Тщеславие - Лебедева Виктория
С этого времени я старалась по возможности изолировать Юльку от Германа. Мы проводили время в детской — бренчали погремушками, катали машинки, возводили башни из кубиков, пеленали голопузых пупсов в носовые платки и старались никому не мешать. Я все острее чувствовала — это не наш дом, мы здесь лишние, мы чужие. Первой мыслью было вернуться обратно к маме. Я решила с ней поговорить.
— Даже не думай! — отрезала мама. — Ты здесь прописана! Тебе полквартиры полагается!
— Так ведь это не моя квартира, Германова.
— Это она раньше его была. А теперь — общая. И твоя тоже!
— Это же не честно.
— Что значит не честно? А о ребенке ты подумала?! Он ведь кругом виноват, а ты должна всю жизнь мучиться?! Так что заткни свою честность знаешь куда!

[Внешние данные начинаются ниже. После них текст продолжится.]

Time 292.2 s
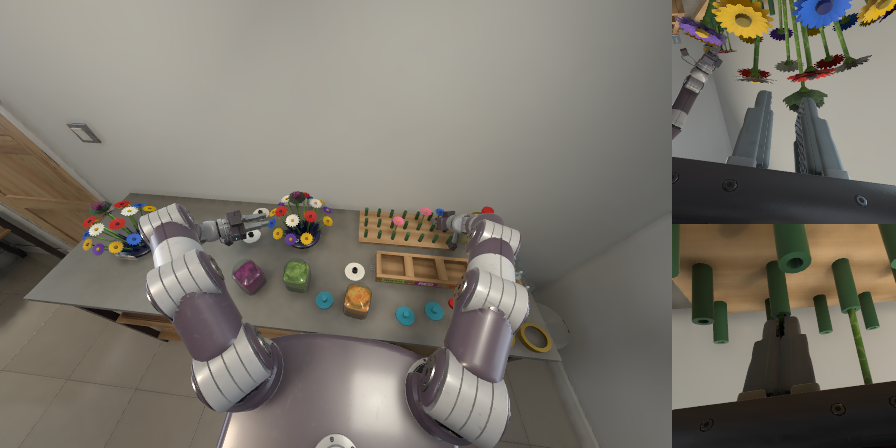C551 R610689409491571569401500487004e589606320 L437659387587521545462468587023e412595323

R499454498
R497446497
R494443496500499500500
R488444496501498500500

— Но, мам, так же нельзя, — попыталась возразить я.
— Значит, так. Я тебя обратно не пущу! И не надейся! Для твоего же, между прочим, блага! Иди лучше ребенку почитай. Ей спать давно пора! — ответствовала мама и руки над животом скрестила — для пущей важности. Спорить с ней, как обычно, было бесполезно.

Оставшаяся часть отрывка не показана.